DR. ALAN FIELDS: My name is Dr. Alan Fields, and I'm the Monica Flynn Jacoby Professor of Cancer Research at the Mayo Clinic in Florida. I'm here to talk to you today about a study that is being published in cancer cell. This study is entitled Two Oncogenes Protein Kinase C iota and SOX2 coordinate to drive lung squamous cell carcinoma. The purpose of this study was to identify the importance of a recurrent genetic alteration that is found commonly in lung squamous cell carcinoma called 3q26 amplification. And this amplification drives the expression of an oncogene that we discovered some years ago called Protein Kinase C, or PRKCI.

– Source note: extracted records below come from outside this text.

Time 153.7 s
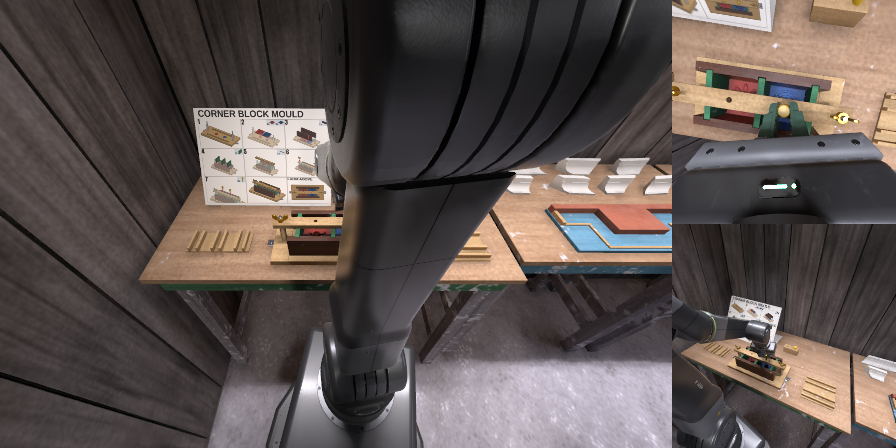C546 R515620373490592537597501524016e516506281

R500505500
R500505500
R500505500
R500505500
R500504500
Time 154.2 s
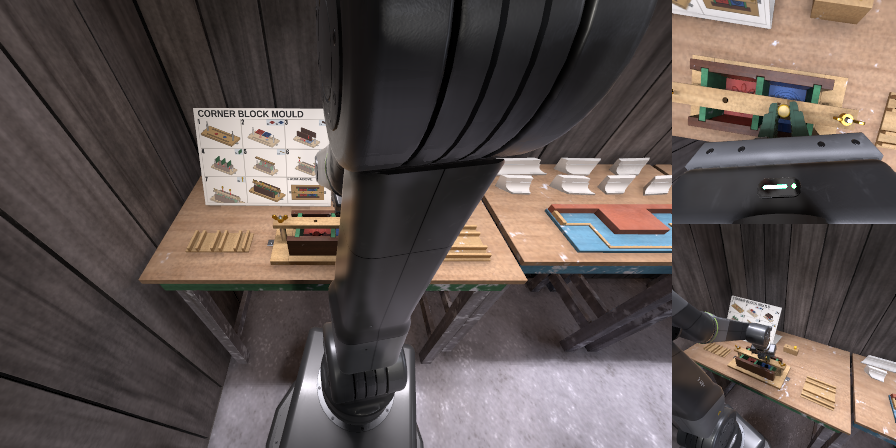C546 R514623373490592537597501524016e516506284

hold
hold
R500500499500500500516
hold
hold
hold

What this study focused on was trying to understand how this genetic alteration and the amplification of Protein Kinase C iota drives lung squamous cell carcinoma. The study demonstrated that, in fact, there are two genes, two oncogenes that are coordinately amplified and overexpressed as a consequence of this 3q26 amplification. And that furthermore, these two oncogene not only are genetically altered, but are also biochemically and functionally linked to each other in squamous cell carcinoma cells that harbor this 3q26 amplification. So the study demonstrated that in fact, these two genes coordinate with each other to activate a third pathway called the Hedgehog pathway, which is involved in maintaining a stem-like phenotype within these lung squamous cell carcinoma tumors.

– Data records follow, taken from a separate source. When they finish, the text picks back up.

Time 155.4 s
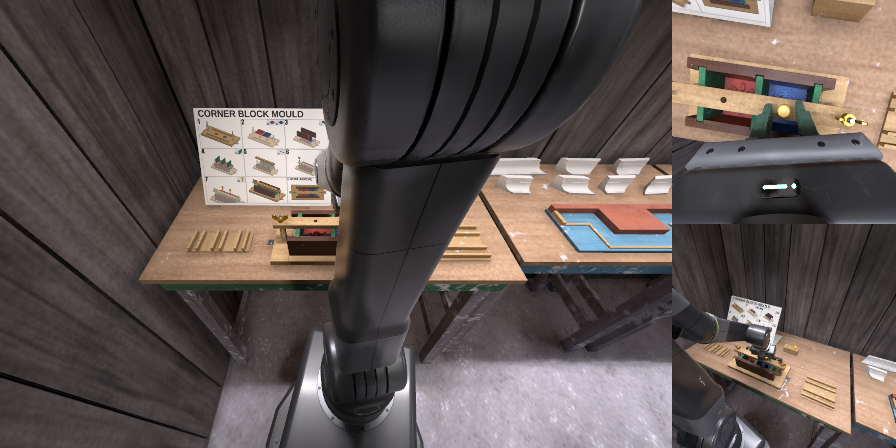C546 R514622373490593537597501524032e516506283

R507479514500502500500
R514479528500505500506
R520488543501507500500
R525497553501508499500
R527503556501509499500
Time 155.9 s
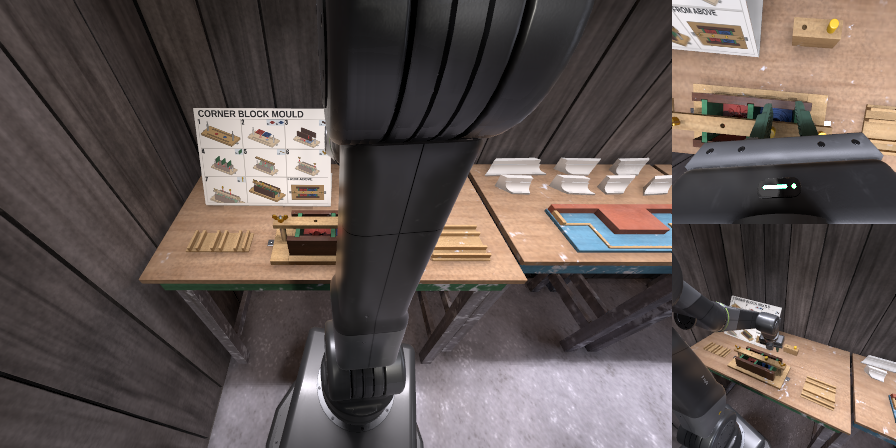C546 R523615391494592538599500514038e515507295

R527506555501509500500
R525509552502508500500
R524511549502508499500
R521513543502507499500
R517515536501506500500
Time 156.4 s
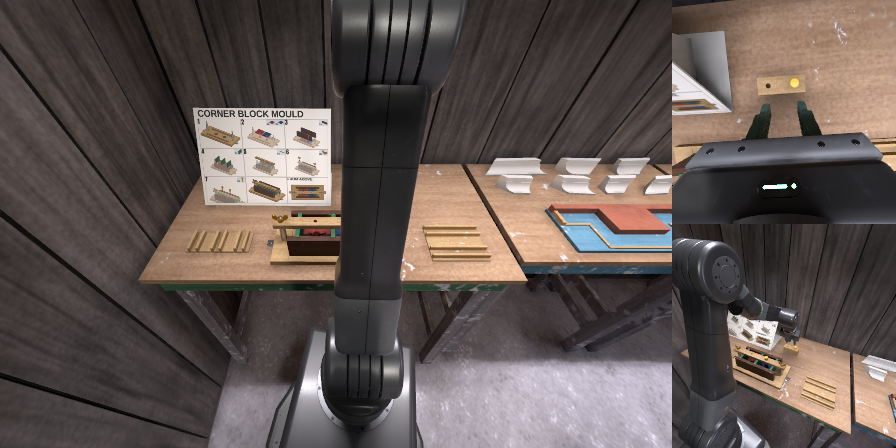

Cancer stem cells are thought to be the cells within a tumor that are responsible for both the initiation of the tumor, the maintenance of the tumor itself, as well as progression and things like metastasis and, more importantly, relapse after therapy. So gaining an understanding of how tumor stem cells are maintained will help us to that target therapeutics towards these cancer stem cells.

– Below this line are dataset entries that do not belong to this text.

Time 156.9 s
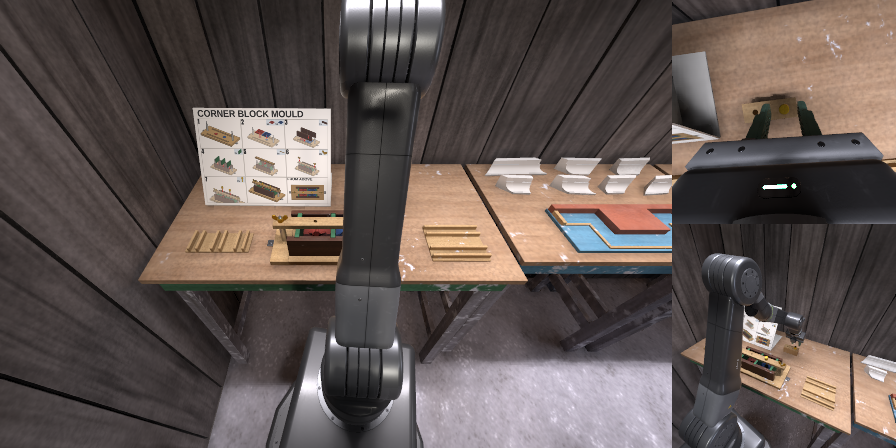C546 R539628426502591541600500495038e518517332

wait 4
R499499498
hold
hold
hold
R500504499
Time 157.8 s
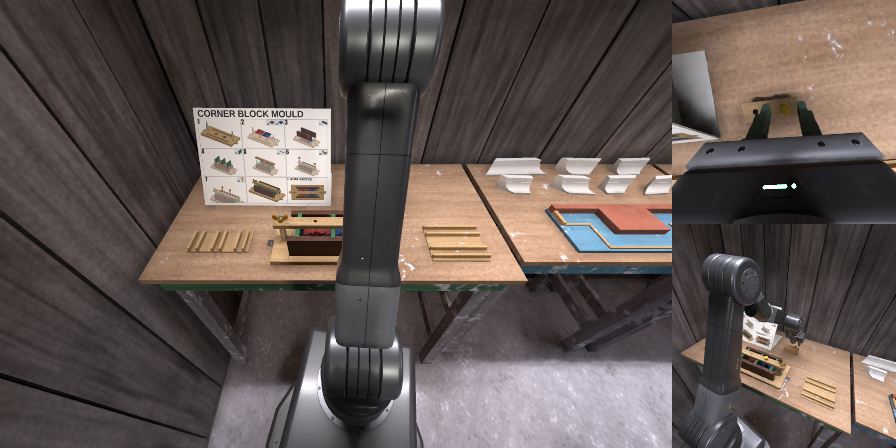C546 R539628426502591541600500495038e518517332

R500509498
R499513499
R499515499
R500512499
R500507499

The study that I just described to you demonstrates that, in fact, PKC iota is an important driver of this stem cell phenotype in squamous cell carcinoma. So what does that mean? Well, in the future what we'd like to ask since this 3q26 amplification is not only commonly found in squamous cell carcinoma of the lung, but many other solid tumors, such as head and neck cancers, ovarian cancers, breast cancers, we want to know whether this same 3q26 amplification is driving the same pathway in these major tumors as well.
Secondly, we have developed therapeutic agents that target PKC iota, and there are also therapeutic agents that target the Hedgehog signaling pathway, which PKC iota activates, we found activates in these stem cells. So this leads to a possible therapeutic opportunity in which we can combine therapy to PKC iota and to this Hedgehog signaling pathway, which we hope will provide more effective responses in squamous cell carcinoma patients.